Le 5 mars 2019

La food est-elle meilleure que la nourriture?

Nos voisins d’Outre-Manche sont loin d’être réputés pour leur gastronomie, pourtant les néologismes culinaires viennent presque tous de l’anglais. Des termes comme street-food, food-tech, ou food porn envahissent le langage, comme si, en anglais, manger était soudainement devenu moderne. 

L’anglicisme food ne vient pas se substituer à « nourriture », dont il est pourtant la traduction littérale. Pas plus qu’à « alimentaire », ou à « restauration ».

Il désigne un certain nombre de tendances ou de nouvelles pratiques. Par exemple le foodporn, un hashtag populaire sur les réseaux sociaux, souvent accolé à des photos alléchantes de plats bien présentés. La street-food en est un autre exemple : il s’agit de la nourriture vendue dans les stands ou les camions qui envahissant l’espace urbain et proposent des plats rapides à préparer que l’on peut manger sur le pouce.

Ainsi, travailler « dans la food » ne signifie pas simplement être restaurateur, ou chef. Cela implique que l’on a appuyé cette activité sur un concept bien déterminé, qui se veut novateur.

Food n’est donc pas un terme univoque qui désignerai des pratiques bien définies. Il s’agit plutôt d’une façon d’impliquer, par l’usage de l’anglais, que la pratique désignée est moderne. Utiliser la langue de Shakespeare pour donner une impression de nouveauté est un phénomène courant au-delà du seul secteur de l’alimentation.
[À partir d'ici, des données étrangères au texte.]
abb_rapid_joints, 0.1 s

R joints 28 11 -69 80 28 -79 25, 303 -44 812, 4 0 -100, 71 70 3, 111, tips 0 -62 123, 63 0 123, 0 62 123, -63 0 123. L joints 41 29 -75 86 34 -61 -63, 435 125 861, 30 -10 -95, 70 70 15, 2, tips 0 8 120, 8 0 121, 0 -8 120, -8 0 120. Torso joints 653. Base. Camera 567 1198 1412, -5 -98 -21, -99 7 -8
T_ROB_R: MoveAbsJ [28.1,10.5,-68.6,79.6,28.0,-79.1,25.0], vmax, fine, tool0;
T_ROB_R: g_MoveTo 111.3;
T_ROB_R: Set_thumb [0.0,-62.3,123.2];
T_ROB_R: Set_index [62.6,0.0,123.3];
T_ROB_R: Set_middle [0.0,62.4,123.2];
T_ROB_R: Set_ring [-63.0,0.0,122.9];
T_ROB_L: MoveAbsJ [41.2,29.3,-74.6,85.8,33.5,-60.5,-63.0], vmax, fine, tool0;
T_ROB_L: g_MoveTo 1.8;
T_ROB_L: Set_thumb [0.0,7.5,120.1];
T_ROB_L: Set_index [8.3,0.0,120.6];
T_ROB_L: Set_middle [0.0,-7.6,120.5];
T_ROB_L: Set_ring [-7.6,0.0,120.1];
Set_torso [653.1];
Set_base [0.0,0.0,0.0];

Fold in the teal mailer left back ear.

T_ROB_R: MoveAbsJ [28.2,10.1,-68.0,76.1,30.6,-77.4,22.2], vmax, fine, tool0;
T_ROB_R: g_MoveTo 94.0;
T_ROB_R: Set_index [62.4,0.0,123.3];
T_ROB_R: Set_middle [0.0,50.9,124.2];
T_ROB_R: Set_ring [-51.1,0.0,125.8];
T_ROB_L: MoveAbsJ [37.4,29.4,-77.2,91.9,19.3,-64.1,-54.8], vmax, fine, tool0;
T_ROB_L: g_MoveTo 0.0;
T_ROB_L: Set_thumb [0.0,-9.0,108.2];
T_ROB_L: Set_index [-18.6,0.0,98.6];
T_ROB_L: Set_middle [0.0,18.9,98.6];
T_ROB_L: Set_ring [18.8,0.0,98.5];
Les nouvelles technologies sont particulièrement férues de ce procédé, et des expressions comme liker ou disrupter sont désormais courantes.

Emprunter des noms désignant des innovations technologiques récentes n’ayant pas d’équivalent en français se comprend. Ce n’est cependant pas le cas pour food un mot qui a lui, un équivalent strict. C’est précisément parce qu’on emploi souvent l’anglais pour désigner des innovations technologiques qu’il est associé avec la modernité. En cela, food hérite de cette association en ayant l’air bien plus in que ‘nourriture’. Dans un monde où la course à la nouveauté est reine, pas surprenant que l’on cherche à nous présenter le contenu de nos assiettes comme innovant

Notons tout de même que l’on observe Outre-Manche, le phénomène inverse : franciser un terme culinaire lui donne immédiatement un cachet d’excellence. À tel point qu’une chaîne de sandwichs a été baptisée « Prêt-à-manger », espérant sans doute ainsi gagner en prestige.